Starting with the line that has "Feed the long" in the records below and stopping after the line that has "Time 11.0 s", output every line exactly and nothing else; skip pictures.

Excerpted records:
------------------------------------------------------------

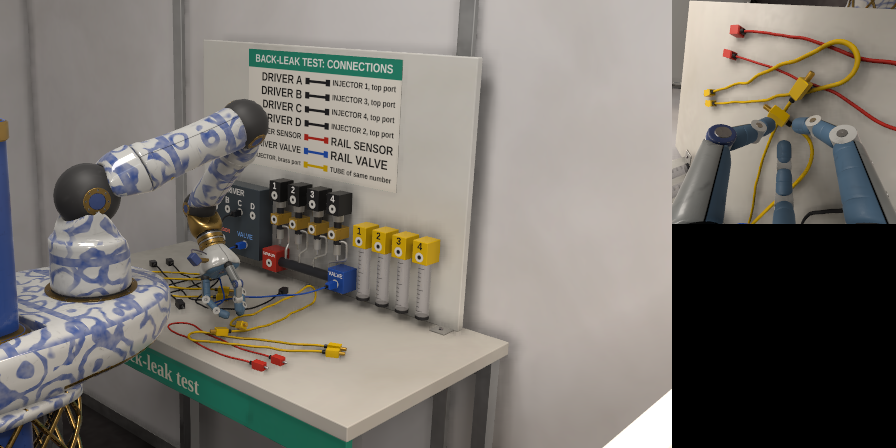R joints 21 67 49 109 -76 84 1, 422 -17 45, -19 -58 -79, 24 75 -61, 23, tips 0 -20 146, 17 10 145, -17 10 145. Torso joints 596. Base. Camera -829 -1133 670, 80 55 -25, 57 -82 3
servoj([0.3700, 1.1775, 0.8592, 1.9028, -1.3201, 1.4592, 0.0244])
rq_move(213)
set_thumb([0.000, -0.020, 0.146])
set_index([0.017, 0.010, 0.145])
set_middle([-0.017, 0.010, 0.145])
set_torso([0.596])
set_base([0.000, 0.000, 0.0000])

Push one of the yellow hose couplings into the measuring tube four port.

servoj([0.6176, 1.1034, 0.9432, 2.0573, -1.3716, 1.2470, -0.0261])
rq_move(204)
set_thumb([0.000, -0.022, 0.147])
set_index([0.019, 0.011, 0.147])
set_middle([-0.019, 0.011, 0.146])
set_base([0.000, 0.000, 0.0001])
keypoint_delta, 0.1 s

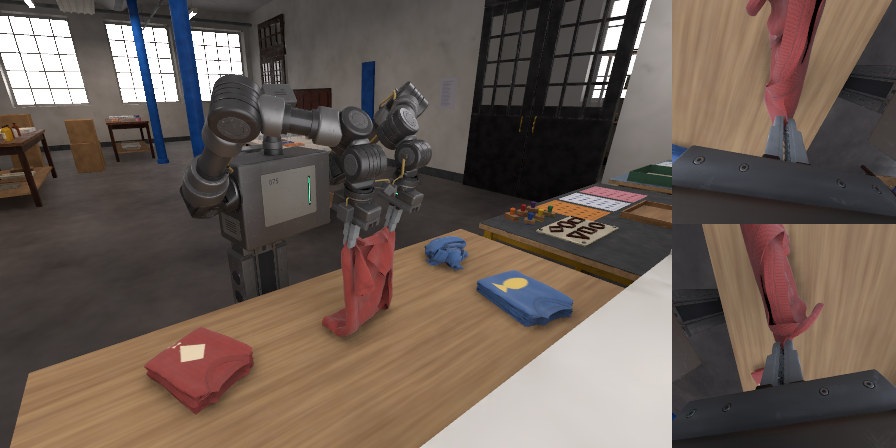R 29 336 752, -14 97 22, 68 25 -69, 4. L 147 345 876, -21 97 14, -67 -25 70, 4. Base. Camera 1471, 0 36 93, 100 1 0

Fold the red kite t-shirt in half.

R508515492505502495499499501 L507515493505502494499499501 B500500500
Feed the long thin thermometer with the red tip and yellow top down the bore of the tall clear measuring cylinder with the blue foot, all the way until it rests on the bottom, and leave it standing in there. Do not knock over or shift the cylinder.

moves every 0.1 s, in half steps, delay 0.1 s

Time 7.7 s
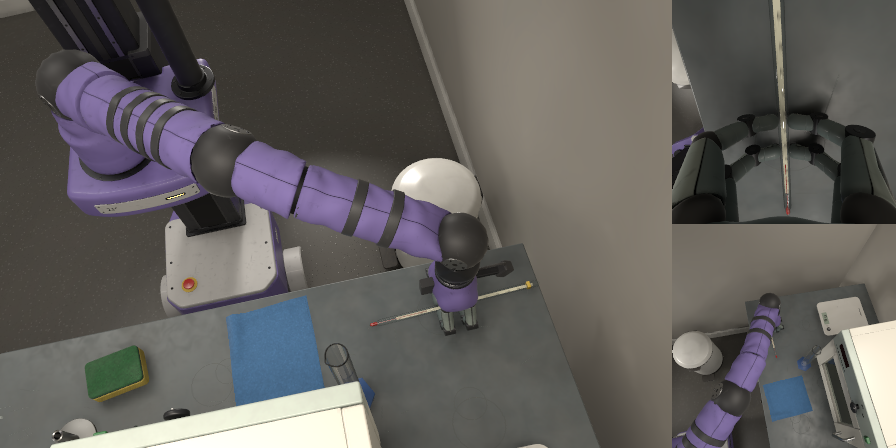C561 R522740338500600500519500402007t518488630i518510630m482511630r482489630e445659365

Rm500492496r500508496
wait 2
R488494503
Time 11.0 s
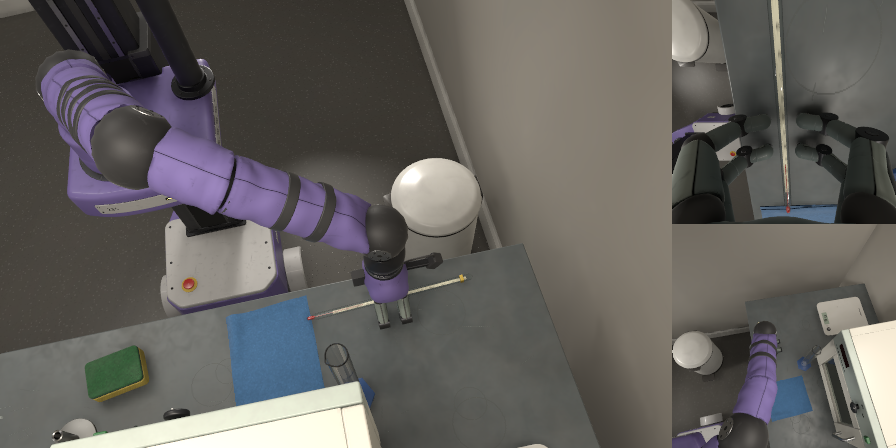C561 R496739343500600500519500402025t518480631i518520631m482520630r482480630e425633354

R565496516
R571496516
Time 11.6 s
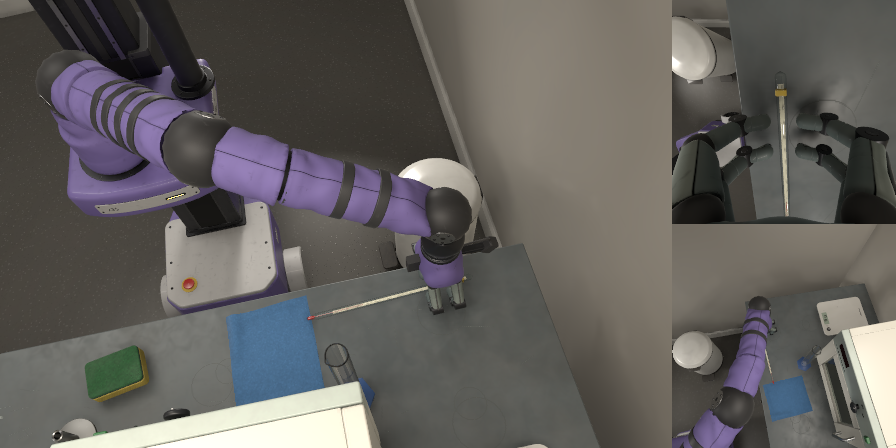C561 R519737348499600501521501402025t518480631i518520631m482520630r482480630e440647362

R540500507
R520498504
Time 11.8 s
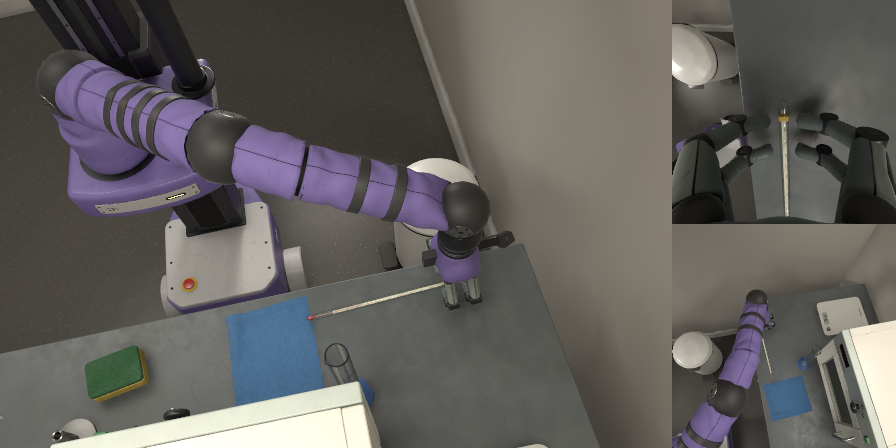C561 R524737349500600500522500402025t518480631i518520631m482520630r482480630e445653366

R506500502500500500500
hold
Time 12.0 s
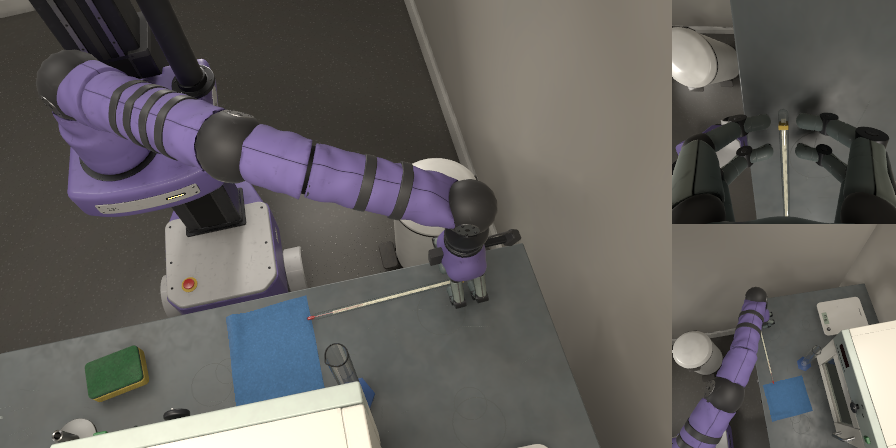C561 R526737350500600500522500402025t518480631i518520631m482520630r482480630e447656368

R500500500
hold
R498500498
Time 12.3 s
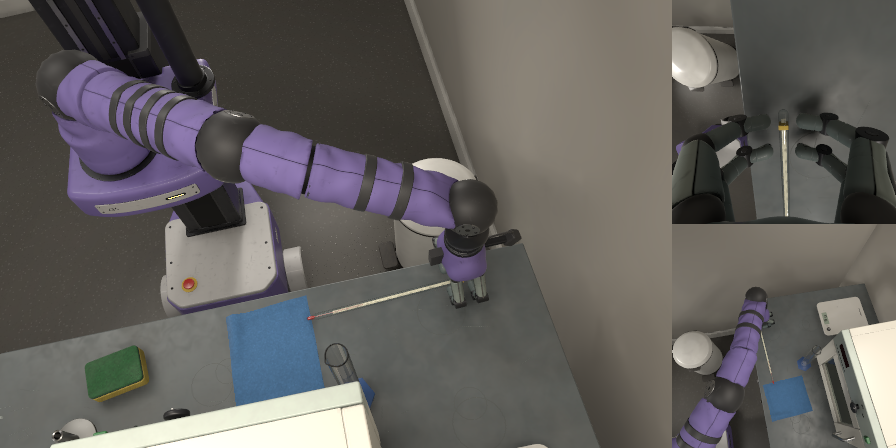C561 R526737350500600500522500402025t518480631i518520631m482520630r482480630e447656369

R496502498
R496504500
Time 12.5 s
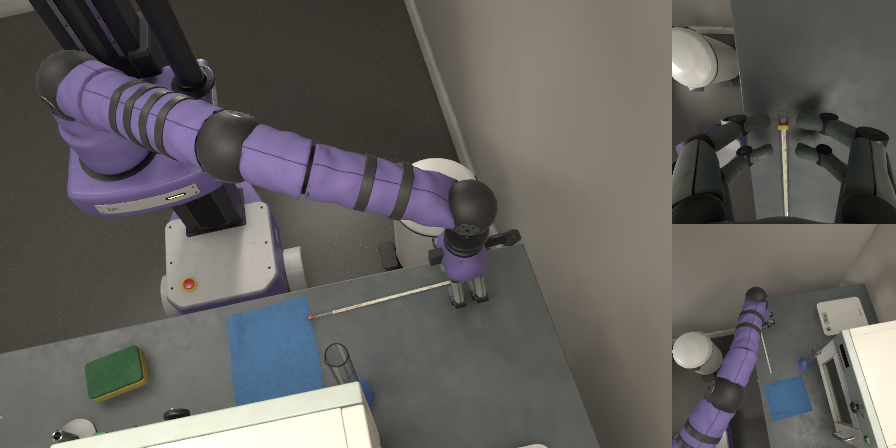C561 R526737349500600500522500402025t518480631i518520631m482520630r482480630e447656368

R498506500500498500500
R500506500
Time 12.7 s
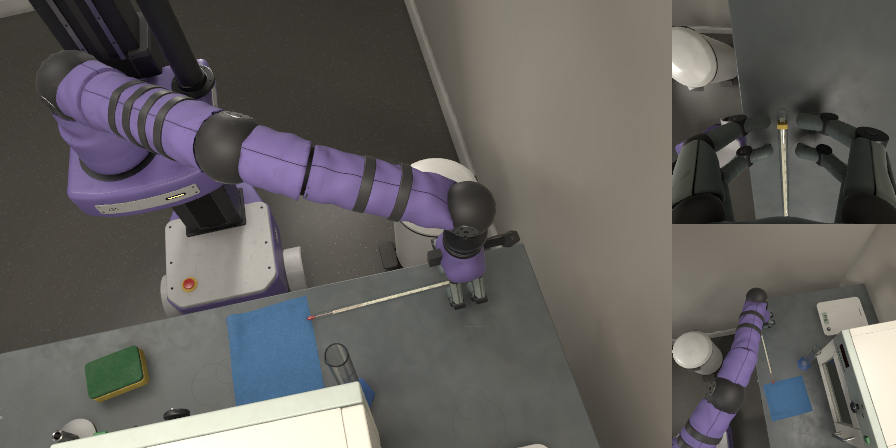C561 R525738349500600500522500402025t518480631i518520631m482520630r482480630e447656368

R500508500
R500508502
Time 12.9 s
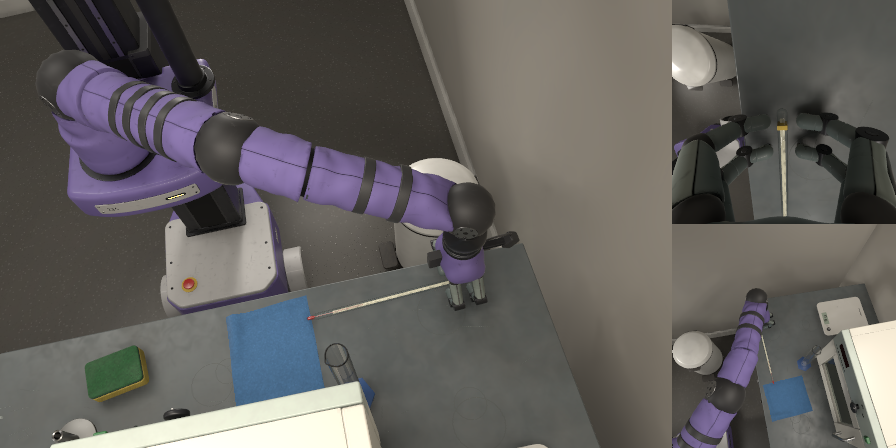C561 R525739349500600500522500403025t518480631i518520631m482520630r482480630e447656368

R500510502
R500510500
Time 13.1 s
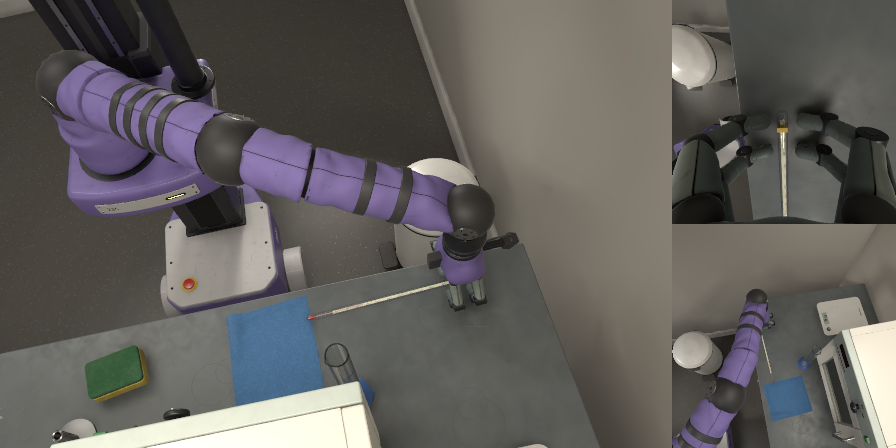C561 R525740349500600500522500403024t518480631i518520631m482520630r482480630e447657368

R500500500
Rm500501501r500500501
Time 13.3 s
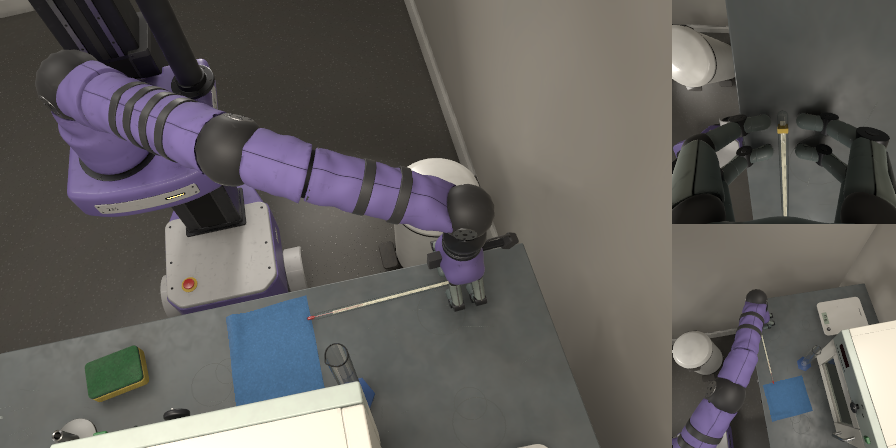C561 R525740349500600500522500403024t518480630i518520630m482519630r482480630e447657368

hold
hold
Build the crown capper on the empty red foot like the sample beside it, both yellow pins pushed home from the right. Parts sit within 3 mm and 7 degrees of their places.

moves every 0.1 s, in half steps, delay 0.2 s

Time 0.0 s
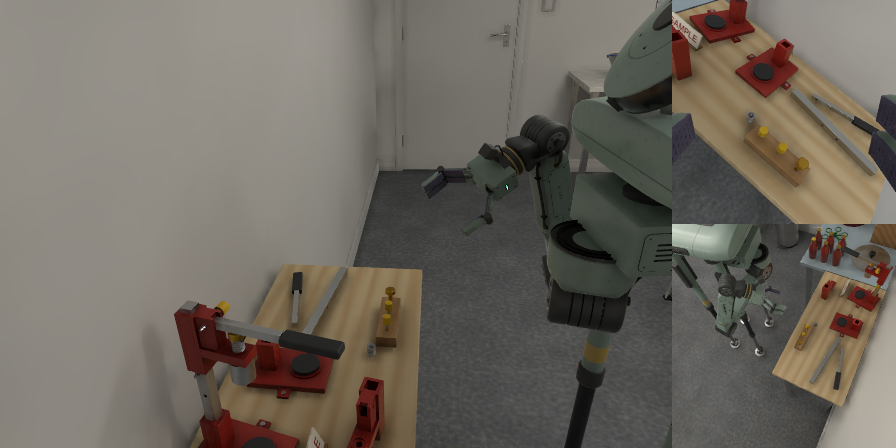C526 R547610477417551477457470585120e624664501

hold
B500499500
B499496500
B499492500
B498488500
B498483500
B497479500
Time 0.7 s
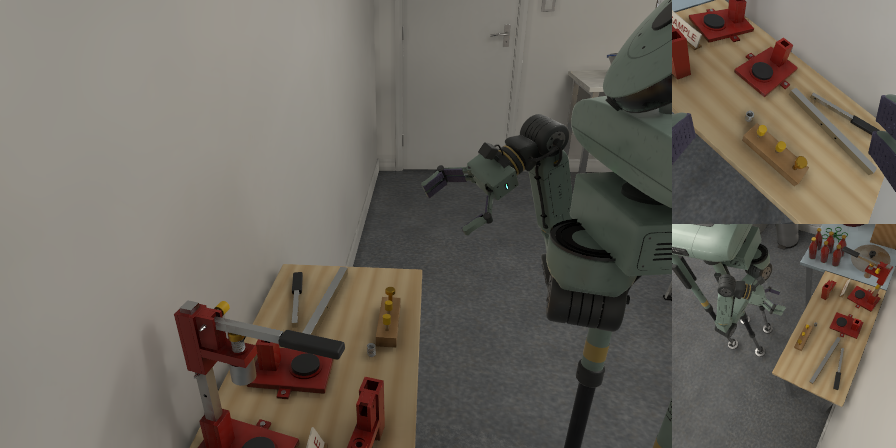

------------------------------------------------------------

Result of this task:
Feed the long thin thermometer with the red tip and yellow top down the bore of the tall clear measuring cylinder with the blue foot, all the way until it rests on the bottom, and leave it standing in there. Do not knock over or shift the cylinder.

moves every 0.1 s, in half steps, delay 0.1 s

Time 7.7 s
C561 R522740338500600500519500402007t518488630i518510630m482511630r482489630e445659365

Rm500492496r500508496
wait 2
R488494503
Time 11.0 s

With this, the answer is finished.